Short-term: “The 10 a.m. narrative” fades → apparent obstacle removed, aiding natural recovery.
Macro factors: dollar movements, risk sentiment, and geopolitical headlines dominate price action.
Long-term targets: analysts still watch 80,000–100,000+ USD for 2026 if the cycle resumes, considering halving absorption, institutional adoption, and dollar weakness trends. Negative scenario: prolonged correction into late 2026, after historic 12-13 month bear cycles from October 2025 peak (~126K USD.
Key market watchpoints:
ETF net flows
On-chain distribution trends
Futures funding rates and CFTC position reports
5️⃣ Key points for traders and analysts
The real edge isn’t in chasing rumors — focus on market structure.
Understand ETF creation/redemption mechanisms and intra-day hedging flows.
Monitor derivatives positions and funding rates.
Identify liquidity windows — U.S. market open is a high-variance zone.
Follow long-term holder behavior and macro capital flows for meaningful signals.
Lesson: structure > rumor. Always.
6️⃣ The broader context
Bitcoin is evolving. Institutional flows, ETF facilitators, and global liquidity create narrower spreads and greater depth, but also generate intra-day noise.
Intra-day volatility like “10 a.m. discharge” is mostly amplified noise, not a coordinated attack.
Traders and institutions should leverage data-driven insights rather than social media speculation.
7️⃣ Summary
The story illustrates how the true market structure can be misinterpreted as manipulation:
Short-term volatility? Amplified by institutional ETF flows.
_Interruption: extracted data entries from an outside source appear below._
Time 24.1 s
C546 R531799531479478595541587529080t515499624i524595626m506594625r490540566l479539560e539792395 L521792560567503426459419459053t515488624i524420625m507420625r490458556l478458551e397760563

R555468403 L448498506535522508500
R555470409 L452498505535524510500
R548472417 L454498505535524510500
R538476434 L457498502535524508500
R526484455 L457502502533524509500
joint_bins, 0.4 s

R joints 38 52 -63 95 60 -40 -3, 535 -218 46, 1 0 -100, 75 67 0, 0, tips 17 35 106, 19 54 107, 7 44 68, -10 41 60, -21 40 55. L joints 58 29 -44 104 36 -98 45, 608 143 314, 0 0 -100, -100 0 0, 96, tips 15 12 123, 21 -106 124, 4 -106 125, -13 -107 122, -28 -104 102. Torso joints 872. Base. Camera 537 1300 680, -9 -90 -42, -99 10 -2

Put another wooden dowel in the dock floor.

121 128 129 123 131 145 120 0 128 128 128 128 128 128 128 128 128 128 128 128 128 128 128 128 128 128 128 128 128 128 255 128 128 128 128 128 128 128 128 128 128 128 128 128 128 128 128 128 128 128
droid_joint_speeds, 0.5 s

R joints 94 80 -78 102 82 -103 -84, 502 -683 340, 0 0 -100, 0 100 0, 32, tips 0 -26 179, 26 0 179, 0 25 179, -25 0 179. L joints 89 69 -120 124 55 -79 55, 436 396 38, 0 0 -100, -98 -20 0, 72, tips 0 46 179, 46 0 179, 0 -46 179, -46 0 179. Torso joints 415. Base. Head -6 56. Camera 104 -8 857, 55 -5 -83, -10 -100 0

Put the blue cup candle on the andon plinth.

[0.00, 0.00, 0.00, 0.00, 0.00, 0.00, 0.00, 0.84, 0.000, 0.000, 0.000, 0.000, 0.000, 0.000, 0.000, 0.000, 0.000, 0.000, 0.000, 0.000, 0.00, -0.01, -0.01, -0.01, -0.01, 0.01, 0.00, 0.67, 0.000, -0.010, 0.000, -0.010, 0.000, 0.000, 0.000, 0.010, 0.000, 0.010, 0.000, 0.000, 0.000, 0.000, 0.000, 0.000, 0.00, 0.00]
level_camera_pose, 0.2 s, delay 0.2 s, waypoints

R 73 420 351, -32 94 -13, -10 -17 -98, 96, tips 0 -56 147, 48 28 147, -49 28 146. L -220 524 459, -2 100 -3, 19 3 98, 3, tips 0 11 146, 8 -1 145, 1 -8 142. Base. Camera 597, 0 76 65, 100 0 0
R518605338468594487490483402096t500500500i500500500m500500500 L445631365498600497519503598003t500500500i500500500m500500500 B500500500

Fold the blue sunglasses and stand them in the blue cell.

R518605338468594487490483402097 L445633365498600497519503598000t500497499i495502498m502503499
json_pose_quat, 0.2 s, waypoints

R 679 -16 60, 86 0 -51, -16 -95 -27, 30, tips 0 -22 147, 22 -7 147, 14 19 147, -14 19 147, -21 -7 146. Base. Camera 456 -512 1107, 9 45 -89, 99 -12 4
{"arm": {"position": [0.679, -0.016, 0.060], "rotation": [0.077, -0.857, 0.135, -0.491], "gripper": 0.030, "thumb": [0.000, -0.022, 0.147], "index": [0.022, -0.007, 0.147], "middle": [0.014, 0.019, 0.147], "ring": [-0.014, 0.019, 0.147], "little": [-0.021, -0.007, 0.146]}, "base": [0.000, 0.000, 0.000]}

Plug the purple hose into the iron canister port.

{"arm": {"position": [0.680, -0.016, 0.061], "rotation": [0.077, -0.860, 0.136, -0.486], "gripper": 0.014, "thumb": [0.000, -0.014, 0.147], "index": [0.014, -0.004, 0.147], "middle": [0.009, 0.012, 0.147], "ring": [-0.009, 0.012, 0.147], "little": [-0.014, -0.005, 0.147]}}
Ongoing suppression by a single firm? Unlikely in the deep, global Bitcoin market.
The real opportunity lies in analyzing structure, liquidity, flows, and derivatives, not chasing conspiracy theories.
Bitcoin is evolving: more integration with traditional finance → narrower spreads → greater liquidity → increased intra-day complexity. “10 a.m. discharge” is mostly timing noise amplified by social reactions, not a coordinated attack.